What usually happens in practice is you're almost OOM, and one of the processes running in the system writes to a page shared with another process, forcing the system to start good ol' OOM killer.

jacquesm · on April 5, 2023

99% isn't 100%.

Sorry, but no, it can't happen, you can not fork a process and end up with twice the memory requirements just because of the fork. What you can do is to simply allocate more memory than you were using before and keep writing.

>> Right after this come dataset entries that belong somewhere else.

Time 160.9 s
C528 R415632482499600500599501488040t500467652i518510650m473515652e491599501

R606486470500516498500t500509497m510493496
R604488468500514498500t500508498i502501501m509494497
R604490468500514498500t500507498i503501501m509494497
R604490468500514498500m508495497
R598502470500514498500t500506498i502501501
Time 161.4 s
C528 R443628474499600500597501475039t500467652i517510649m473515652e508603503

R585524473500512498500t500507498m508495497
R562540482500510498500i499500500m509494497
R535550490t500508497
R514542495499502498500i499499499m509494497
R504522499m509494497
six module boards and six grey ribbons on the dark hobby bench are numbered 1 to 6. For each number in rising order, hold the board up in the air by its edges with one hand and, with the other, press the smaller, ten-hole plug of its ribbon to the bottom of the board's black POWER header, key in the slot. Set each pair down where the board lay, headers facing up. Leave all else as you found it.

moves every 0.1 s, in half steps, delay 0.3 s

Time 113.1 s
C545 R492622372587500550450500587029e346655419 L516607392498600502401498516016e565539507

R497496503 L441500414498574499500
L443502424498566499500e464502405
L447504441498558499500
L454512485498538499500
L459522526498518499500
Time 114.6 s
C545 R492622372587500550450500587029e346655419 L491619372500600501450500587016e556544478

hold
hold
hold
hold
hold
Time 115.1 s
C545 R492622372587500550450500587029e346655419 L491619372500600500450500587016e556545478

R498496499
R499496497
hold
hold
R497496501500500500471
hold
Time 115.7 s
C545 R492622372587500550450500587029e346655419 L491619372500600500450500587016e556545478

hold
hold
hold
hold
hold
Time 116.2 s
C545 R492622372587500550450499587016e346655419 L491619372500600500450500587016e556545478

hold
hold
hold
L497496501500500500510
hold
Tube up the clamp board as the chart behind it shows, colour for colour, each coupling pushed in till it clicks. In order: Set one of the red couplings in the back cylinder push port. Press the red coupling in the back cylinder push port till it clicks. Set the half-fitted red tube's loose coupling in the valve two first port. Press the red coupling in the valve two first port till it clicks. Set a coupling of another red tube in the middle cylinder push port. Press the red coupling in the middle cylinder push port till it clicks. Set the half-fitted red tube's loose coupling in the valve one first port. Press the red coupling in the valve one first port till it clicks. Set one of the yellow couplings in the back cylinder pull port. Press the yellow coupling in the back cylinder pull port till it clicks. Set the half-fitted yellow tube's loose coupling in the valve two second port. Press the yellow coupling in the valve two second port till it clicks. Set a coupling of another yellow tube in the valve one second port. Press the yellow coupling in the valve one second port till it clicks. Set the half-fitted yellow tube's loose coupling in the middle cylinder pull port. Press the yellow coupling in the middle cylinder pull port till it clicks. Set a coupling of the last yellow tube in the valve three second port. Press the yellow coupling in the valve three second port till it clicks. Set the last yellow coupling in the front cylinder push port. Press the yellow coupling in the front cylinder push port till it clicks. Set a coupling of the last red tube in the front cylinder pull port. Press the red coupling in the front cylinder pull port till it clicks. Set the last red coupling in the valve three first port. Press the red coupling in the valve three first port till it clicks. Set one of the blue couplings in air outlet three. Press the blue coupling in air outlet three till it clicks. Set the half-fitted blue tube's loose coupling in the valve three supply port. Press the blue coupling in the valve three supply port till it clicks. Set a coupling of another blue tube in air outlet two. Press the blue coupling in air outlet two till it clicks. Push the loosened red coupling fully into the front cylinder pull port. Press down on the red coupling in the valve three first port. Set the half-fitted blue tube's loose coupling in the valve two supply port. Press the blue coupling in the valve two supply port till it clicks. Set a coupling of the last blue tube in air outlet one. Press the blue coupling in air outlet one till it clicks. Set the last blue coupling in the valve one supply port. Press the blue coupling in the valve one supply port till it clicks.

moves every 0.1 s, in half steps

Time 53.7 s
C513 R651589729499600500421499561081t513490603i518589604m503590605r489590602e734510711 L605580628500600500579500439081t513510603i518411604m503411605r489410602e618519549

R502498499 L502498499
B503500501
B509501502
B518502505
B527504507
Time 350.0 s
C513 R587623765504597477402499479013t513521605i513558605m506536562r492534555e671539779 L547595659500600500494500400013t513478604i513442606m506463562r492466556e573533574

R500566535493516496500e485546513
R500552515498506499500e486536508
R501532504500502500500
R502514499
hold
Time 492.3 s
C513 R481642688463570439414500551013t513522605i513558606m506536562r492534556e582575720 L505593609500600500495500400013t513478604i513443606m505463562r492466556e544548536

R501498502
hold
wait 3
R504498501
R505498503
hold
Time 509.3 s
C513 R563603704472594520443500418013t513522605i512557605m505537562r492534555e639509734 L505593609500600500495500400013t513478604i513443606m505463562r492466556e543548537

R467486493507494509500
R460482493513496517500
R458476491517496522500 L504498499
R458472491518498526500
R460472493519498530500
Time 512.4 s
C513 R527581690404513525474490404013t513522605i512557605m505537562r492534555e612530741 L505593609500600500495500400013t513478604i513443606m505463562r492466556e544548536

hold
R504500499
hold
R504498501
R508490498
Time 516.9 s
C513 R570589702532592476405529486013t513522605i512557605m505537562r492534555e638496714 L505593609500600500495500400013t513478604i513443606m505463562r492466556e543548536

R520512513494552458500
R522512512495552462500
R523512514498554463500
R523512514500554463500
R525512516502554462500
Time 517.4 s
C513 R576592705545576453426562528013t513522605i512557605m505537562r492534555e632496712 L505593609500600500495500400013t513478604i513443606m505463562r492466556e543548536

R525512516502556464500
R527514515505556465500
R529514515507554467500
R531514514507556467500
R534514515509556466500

The OOM killer is a nasty hack, it essentially moves the decision about what stays and what goes to a process that is making calls way above its pay grade, but overcommit and OOM go hand in hand.

blitzkrieg3 · on April 5, 2023

It does not happen using fork()/exec() as described above. For it to happen we would need to fork() and continue using old variables and data buffers in the child that we used in the parent, which is a valid but rarely used pattern.

worthless-trash · on April 5, 2023

OP is referring to what would happen in the naive implementation, not what actually happens.

reisse · on April 5, 2023

The data won't be copied, but kernel has to reserve the memory for both processes.

l33tman · on April 5, 2023

No, it doesn't. See "overcommit"

reisse · on April 5, 2023

Please read the parent comments. Overcommit is necessary exactly because kernel has to reserve memory for both processes, and overcommit allows to reserve more memory than there is physically present.

If kernel could not reserve memory for forked process, overcommit would not be necessary.

blitzkrieg3 · on April 5, 2023

This is a misconception you and parent are perpetuating. fork() existed in this problematic 2x memory implementation _way_ before overcommit, and overcommit was non-existent or disabled on Unix (which has fork()) before Linux made it the default. Today with CoW we don't even have this "reserve memory for forked process" problem, so overcommit does nothing for us with regard to fork()/exec() (to say nothing of the vfork()/clone() point others have brought up). But if you want you can still disable overcommit on linux and observe that your apps can still create new processes.

What overcommit enables is more efficient use of memory for applications that request more memory than they use (which is most of them) and more efficient use of page cache. It also pretty much guarantees an app gets memory when it asks for it, at the cost of getting oom-killed later if the system as a whole runs out.

lxgr · on April 5, 2023

I think you've got it backwards: With overcommit, there is no memory reservation. The forked processes gets an exact copy of the other's page table, but with all writable memory marked as copy-on-write instead. The kernel might well be tallying these up to some number, but nothing important happens with it.

Only without overcommit does the kernel does need to start accounting for hypothetically-writable memory before it actually is written to.

reisse · on April 5, 2023

Yes, you're right here, that was what I wanted to say but probably was not able to formulate.

enedil · on April 5, 2023

In a sense it does. Page tables would need to be copied.

jacquesm · on April 5, 2023

Yes, but they all point to the same pages. The tables take up a small fraction of the memory of the pages themselves.

enedil · on April 5, 2023

But large fraction, if all you do afterwards is an exec call. Given 8 bytes per page table entry and 4k pages, it's 1/512 memory wasted. So if your process uses 8GB, it's 16MB. Still takes noticeable time if you spawn often.

jacquesm · on April 5, 2023

I've never had the page tables be the cause of out of memory issues. Besides the fact that they are usually pre-allocated to avoid recursive page faults, but nothing would stop you from making the page tables themselves also copy-on-write during a fork.

lxgr · on April 5, 2023

Aren't page tables nested? I don't know if any OS or hardware architecture actually supports it, but I could imagine the parent-level page table being virtual and copy-on-write itself.